Plongée dans la fabuleuse collection d’algues de l'IRD

Claude Payri est phycologue, une spécialiste des algues.
L'herbier des algues marines de l'IRD de Nouvelle-Calédonie est « la » collection de référence des 26 stations de l'Institut dans le monde. Une collection unique, qui révèle toute la richesse et la diversité des fonds marins mais aussi le potentiel des substances actives de ces herbes sous-marines. 
Il y a 10 jours encore, cette « herbe des mers » s’était multipliée en masse sur le platier de Ponérihouen. Une prolifération soudaine, qui a attiré l’attention de Claude Payri, directrice de recherche à l’IRD et phycologue, autrement dit, une spécialiste des algues. Aujourd’hui, ce spécimen est étudié au microscope. « Mon travail, c’est de m’assurer de l’espèce qui est en cause dans ces proliférations », signale la scientifique. 
 

Des algues locales ou introduites 

Pour ce faire, « le retour aux collections anciennes est très précieux parce que cela va me permettre de savoir si ce sont des algues que l’on a toujours observées en Calédonie.

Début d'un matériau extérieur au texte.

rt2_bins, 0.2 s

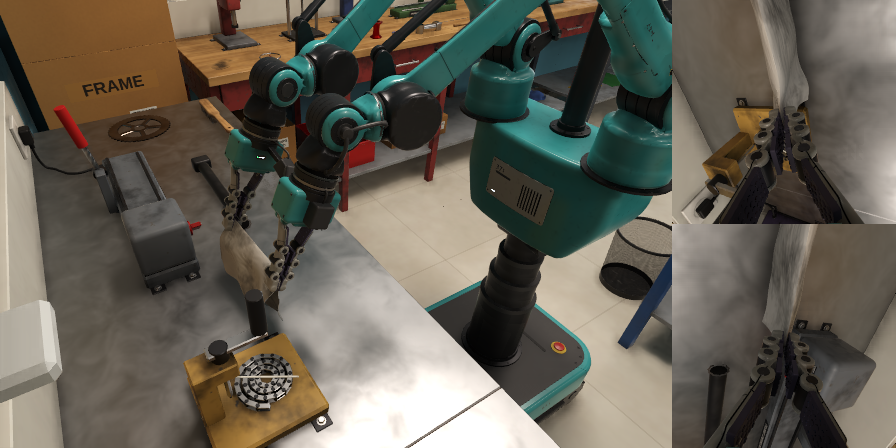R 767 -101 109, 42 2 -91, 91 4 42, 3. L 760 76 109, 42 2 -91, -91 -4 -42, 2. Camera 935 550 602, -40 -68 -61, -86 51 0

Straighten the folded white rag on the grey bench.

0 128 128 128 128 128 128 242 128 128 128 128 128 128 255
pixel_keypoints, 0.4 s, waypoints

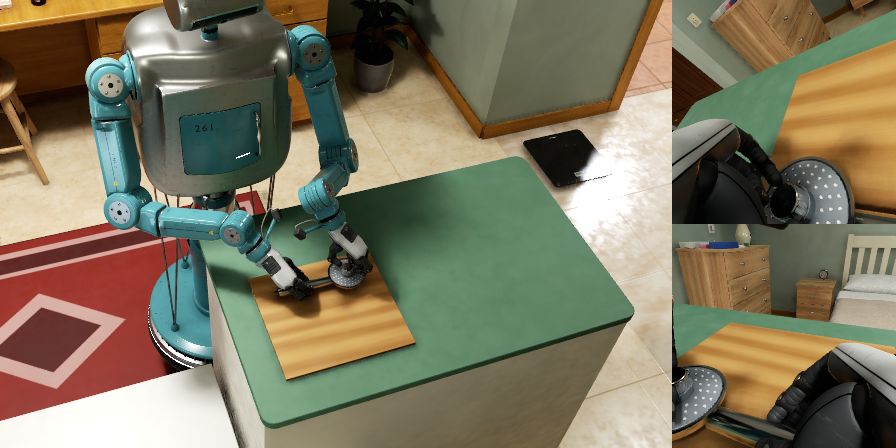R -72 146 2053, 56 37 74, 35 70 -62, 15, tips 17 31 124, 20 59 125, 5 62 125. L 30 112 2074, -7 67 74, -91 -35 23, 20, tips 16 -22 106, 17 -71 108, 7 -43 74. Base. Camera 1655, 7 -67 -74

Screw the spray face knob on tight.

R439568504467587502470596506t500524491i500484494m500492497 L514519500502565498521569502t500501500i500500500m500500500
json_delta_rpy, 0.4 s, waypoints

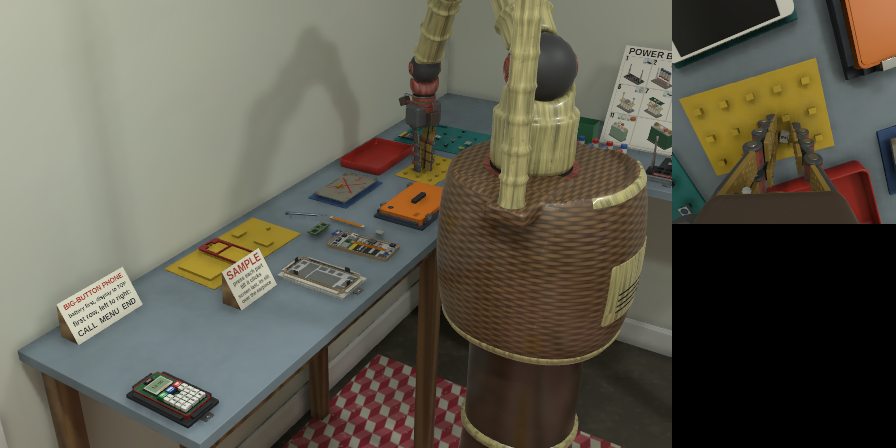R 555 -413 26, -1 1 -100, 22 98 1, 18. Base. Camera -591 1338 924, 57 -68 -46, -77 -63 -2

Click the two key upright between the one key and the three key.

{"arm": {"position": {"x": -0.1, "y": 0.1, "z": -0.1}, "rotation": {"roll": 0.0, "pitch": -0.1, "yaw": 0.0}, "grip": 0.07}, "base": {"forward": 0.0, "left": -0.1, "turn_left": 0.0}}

Ou si, au contraire, ce sont des algues nouvellement arrivées. »
Une fois la question tranchée, d’autres interrogations se posent. « Si elles sont introduites, il va falloir comprendre comment et pourquoi. Et si elles sont natives, pourquoi elles se sont mises à pulluler récemment », indique Claude Payri.

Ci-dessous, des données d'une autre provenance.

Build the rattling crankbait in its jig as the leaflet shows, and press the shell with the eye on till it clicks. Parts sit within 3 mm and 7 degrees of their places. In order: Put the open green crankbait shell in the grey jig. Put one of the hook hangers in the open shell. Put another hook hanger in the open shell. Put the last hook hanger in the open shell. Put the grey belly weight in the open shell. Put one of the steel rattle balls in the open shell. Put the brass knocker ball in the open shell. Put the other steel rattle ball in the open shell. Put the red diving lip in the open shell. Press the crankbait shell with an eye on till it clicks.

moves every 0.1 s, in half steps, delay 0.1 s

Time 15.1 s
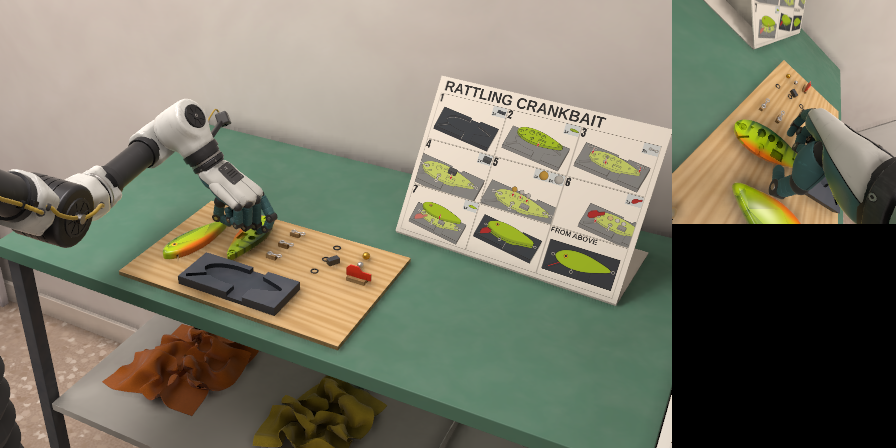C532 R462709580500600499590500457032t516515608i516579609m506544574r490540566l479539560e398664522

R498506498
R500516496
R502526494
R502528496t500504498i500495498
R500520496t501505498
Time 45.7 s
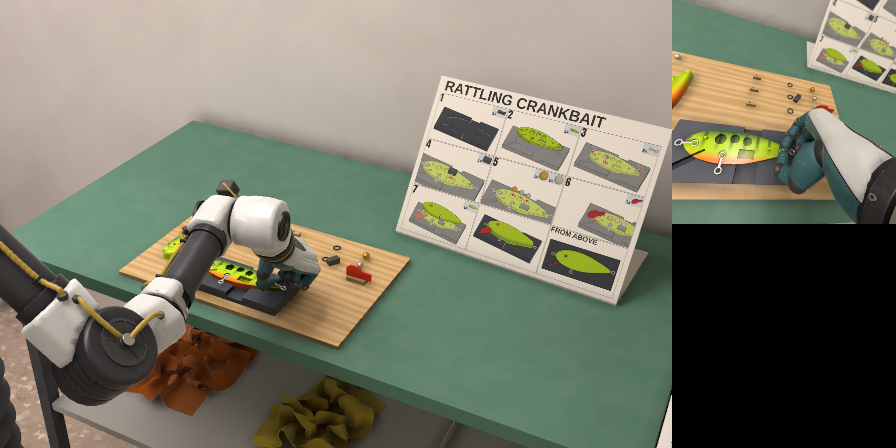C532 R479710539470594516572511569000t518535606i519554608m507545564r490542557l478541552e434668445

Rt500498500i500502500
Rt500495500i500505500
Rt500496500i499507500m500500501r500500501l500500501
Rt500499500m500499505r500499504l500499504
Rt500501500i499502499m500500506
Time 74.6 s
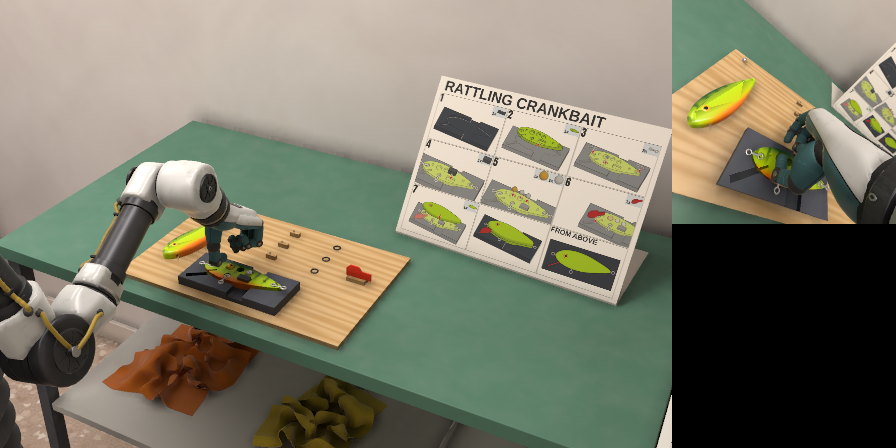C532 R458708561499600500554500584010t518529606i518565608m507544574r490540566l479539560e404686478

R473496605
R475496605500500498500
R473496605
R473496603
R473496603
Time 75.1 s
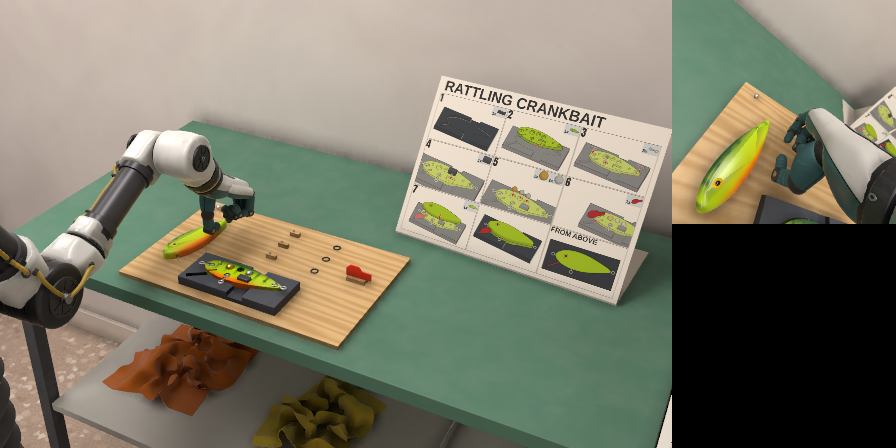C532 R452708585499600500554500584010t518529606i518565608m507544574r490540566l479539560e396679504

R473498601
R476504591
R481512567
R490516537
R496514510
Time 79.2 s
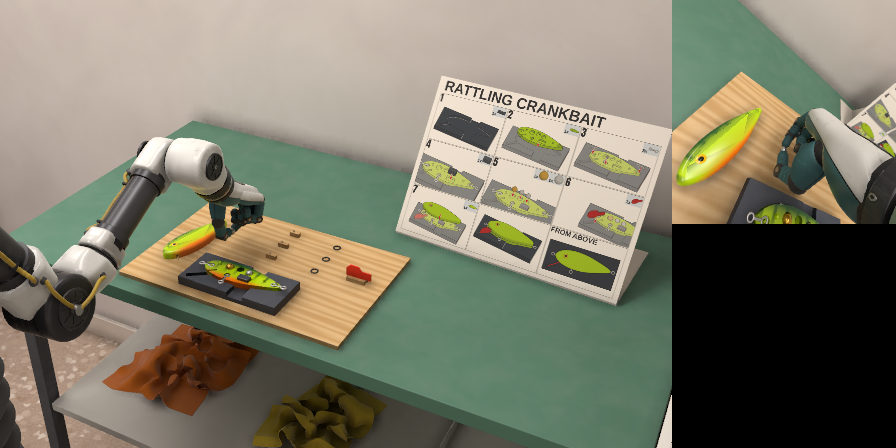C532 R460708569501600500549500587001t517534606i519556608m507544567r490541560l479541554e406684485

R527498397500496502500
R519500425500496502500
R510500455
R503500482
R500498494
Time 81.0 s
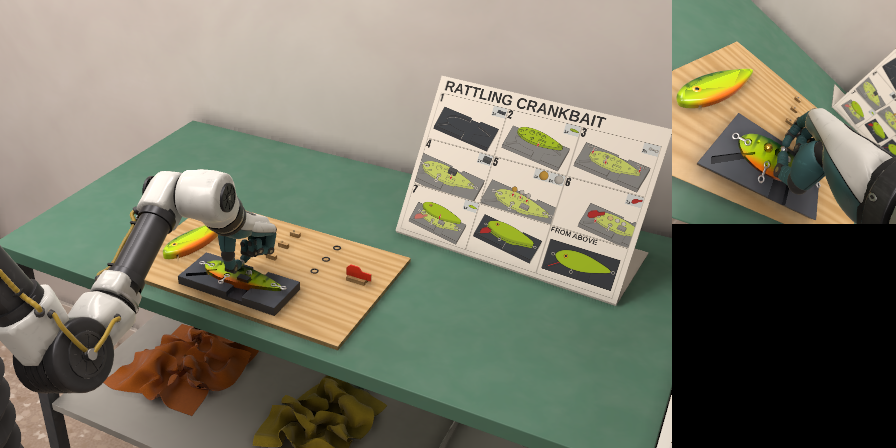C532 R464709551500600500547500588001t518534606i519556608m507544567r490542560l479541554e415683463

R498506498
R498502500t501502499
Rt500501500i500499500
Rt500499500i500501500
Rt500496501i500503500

Des dizaines de milliers de spécimens 

Notre algue de Ponérihouen sera ainsi comparée à ses sœurs et cousines collectées depuis les années 70 par les scientifiques. Si les premiers spécimens étaient conservés en bocaux, les algues sont désormais séchées et constituent ici, à l’IRD de Nouméa, l’une des plus importantes collections françaises : près de 30 000 spécimens cueillis au fond des océans du monde entier et près de 20 000 algues de Calédonie. Parmi elles, un millier d’espèces propres au patrimoine de notre archipel et autant de trésors de nos fonds marins. « Ces alguiers renferment des espèces qui ont un intérêt pour les populations locales » ou parfois dans le domaine médical. 

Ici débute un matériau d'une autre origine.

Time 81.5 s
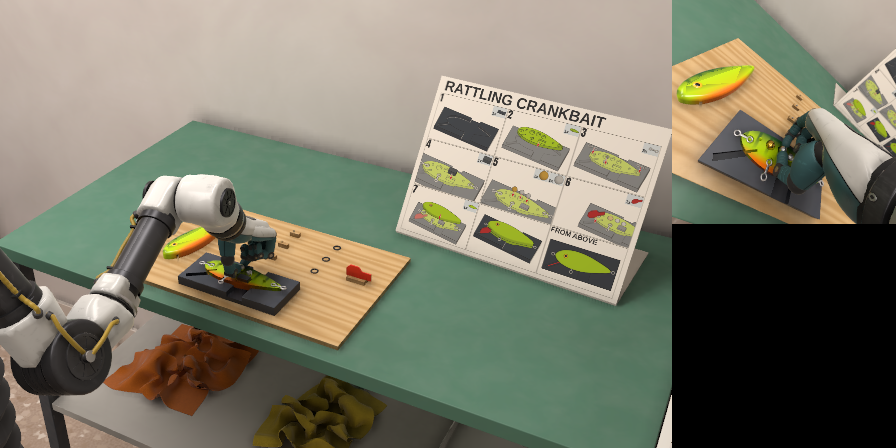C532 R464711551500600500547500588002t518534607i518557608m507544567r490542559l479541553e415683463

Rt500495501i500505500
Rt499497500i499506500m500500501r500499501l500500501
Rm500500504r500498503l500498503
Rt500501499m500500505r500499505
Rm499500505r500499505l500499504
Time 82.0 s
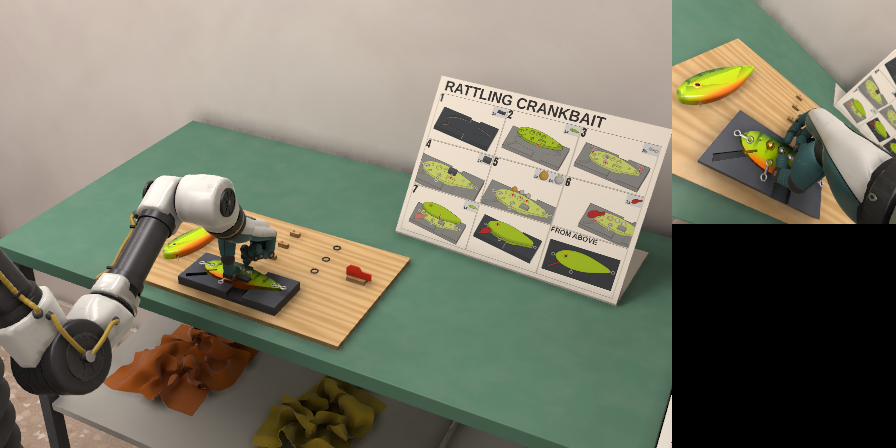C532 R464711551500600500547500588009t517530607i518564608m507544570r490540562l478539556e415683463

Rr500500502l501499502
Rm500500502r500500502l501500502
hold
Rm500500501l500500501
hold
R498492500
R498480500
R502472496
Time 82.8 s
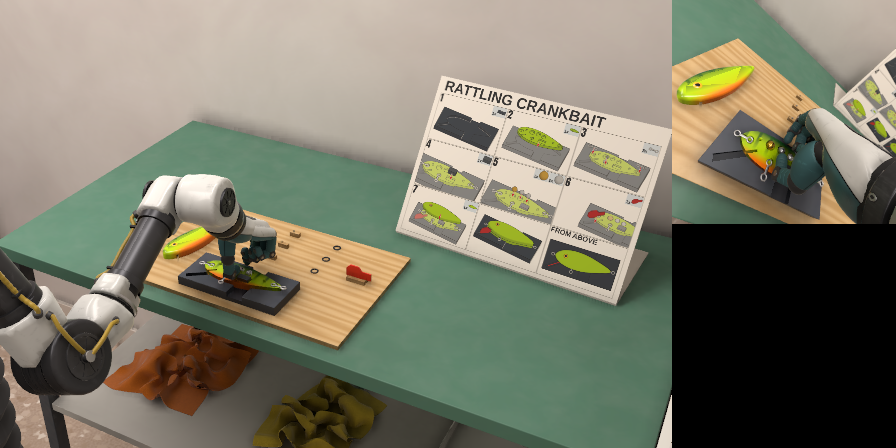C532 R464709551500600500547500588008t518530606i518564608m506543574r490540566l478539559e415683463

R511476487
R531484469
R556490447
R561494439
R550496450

La taxonomie... ou l'art de classer le vivant

Un héritage salé, dont une bonne moitié n’a pas encore de nom. Le travail de bénédictin des scientifiques consiste en effet à décrire les espèces avant de les baptiser officiellement. C'est ce que l'on appelle la taxonomie
Mais auparavant, nos chercheurs ont dû quitter la climatisation de leurs laboratoires pour des campagnes de cueillettes dans le bleu sous-marin. Comme au large de Santo, à Vanuatu, en 2006. Une récolte intense, à la recherche de spécimens inconnus ou très rares. 
Ces végétaux sous-marins ont rejoint l’immense collection de l’IRD. Depuis un quinzaine d’années, l’alguier, c’est le nom de cet herbier des mers, est aussi disponible sur internet via le site lagplon.ird.nc.

Des données accessibles au grand public

« L’idée, c’est qu’au fur et à mesure que le nom des espèces est validé, les données sont informatisées et stockées dans une base de données. Et cette base de données est consultable par la communauté scientifique et également par le grand public. Elle n’aide pas à déterminer les espèces mais elle renseigne sur ce que l’on sait et où ces espèces ont été observées. »  
Ainsi, la fabuleuse collection de l’IRD peut être comparée à celles du monde entier. Un témoignage, un patrimoine marin unique, qui peut dès lors se partager bien au-delà des océans.